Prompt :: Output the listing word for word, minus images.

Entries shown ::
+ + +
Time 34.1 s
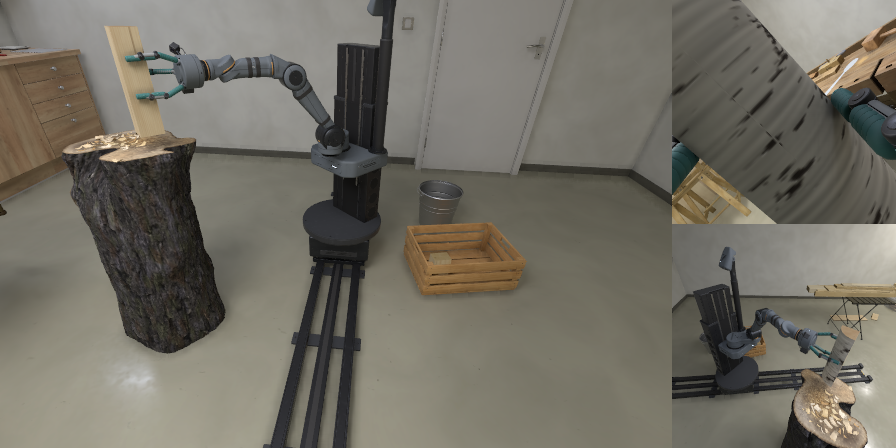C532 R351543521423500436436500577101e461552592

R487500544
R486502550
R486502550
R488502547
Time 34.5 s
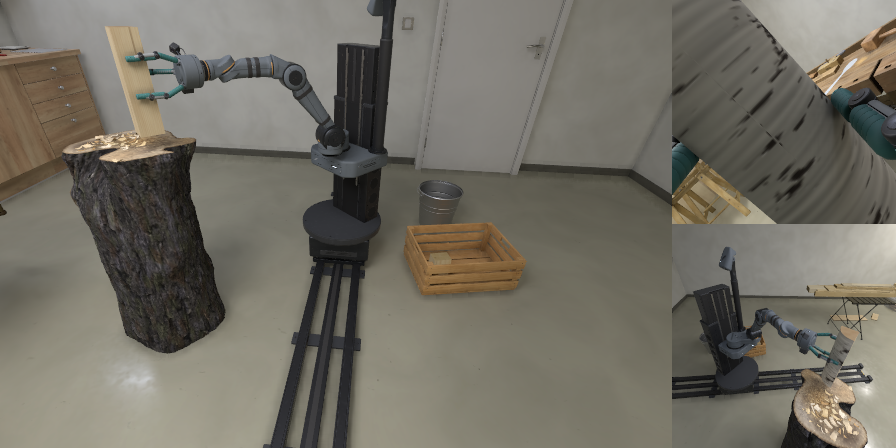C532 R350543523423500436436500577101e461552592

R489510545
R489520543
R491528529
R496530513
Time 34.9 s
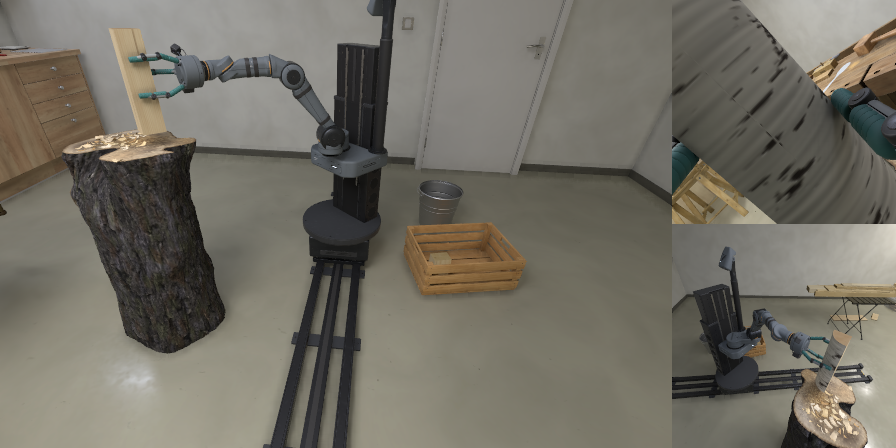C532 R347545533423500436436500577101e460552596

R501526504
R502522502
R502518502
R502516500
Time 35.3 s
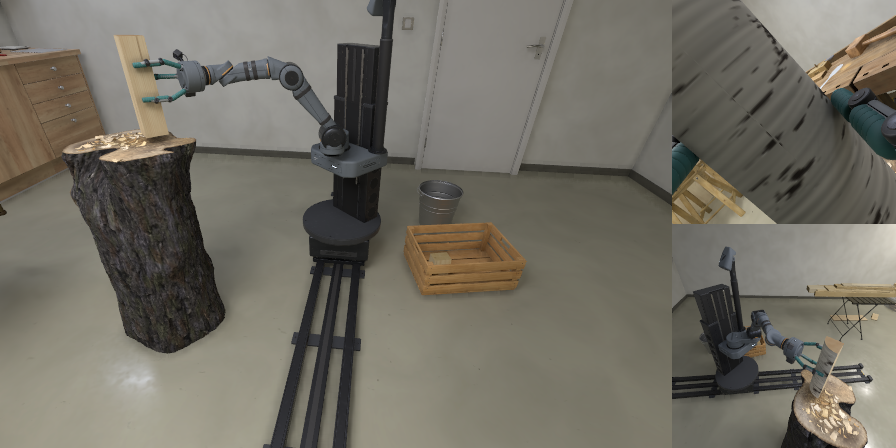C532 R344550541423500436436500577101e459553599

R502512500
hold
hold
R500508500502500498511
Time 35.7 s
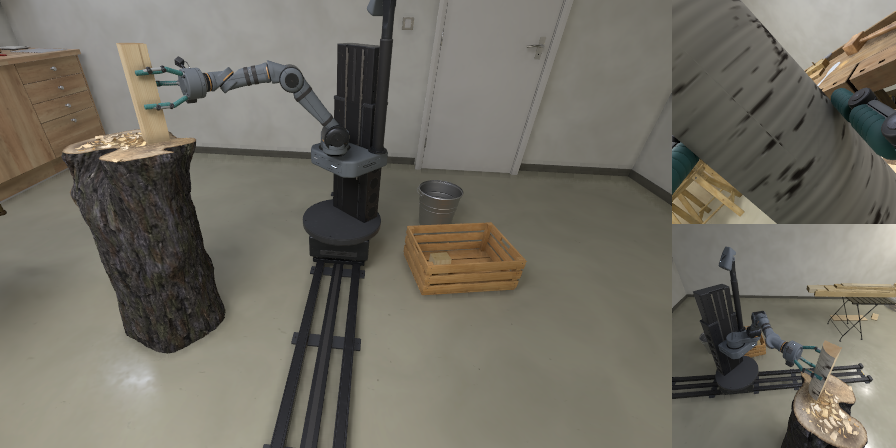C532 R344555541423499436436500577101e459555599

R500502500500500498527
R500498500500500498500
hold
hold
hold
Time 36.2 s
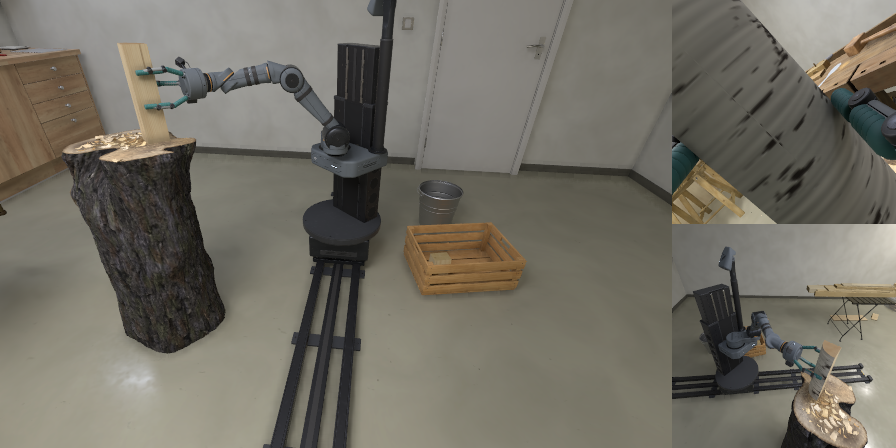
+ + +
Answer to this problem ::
Time 34.1 s
C532 R351543521423500436436500577101e461552592

R487500544
R486502550
R486502550
R488502547
Time 34.5 s
C532 R350543523423500436436500577101e461552592

R489510545
R489520543
R491528529
R496530513
Time 34.9 s
C532 R347545533423500436436500577101e460552596

R501526504
R502522502
R502518502
R502516500
Time 35.3 s
C532 R344550541423500436436500577101e459553599

R502512500
hold
hold
R500508500502500498511
Time 35.7 s
C532 R344555541423499436436500577101e459555599

R500502500500500498527
R500498500500500498500
hold
hold
hold
Time 36.2 s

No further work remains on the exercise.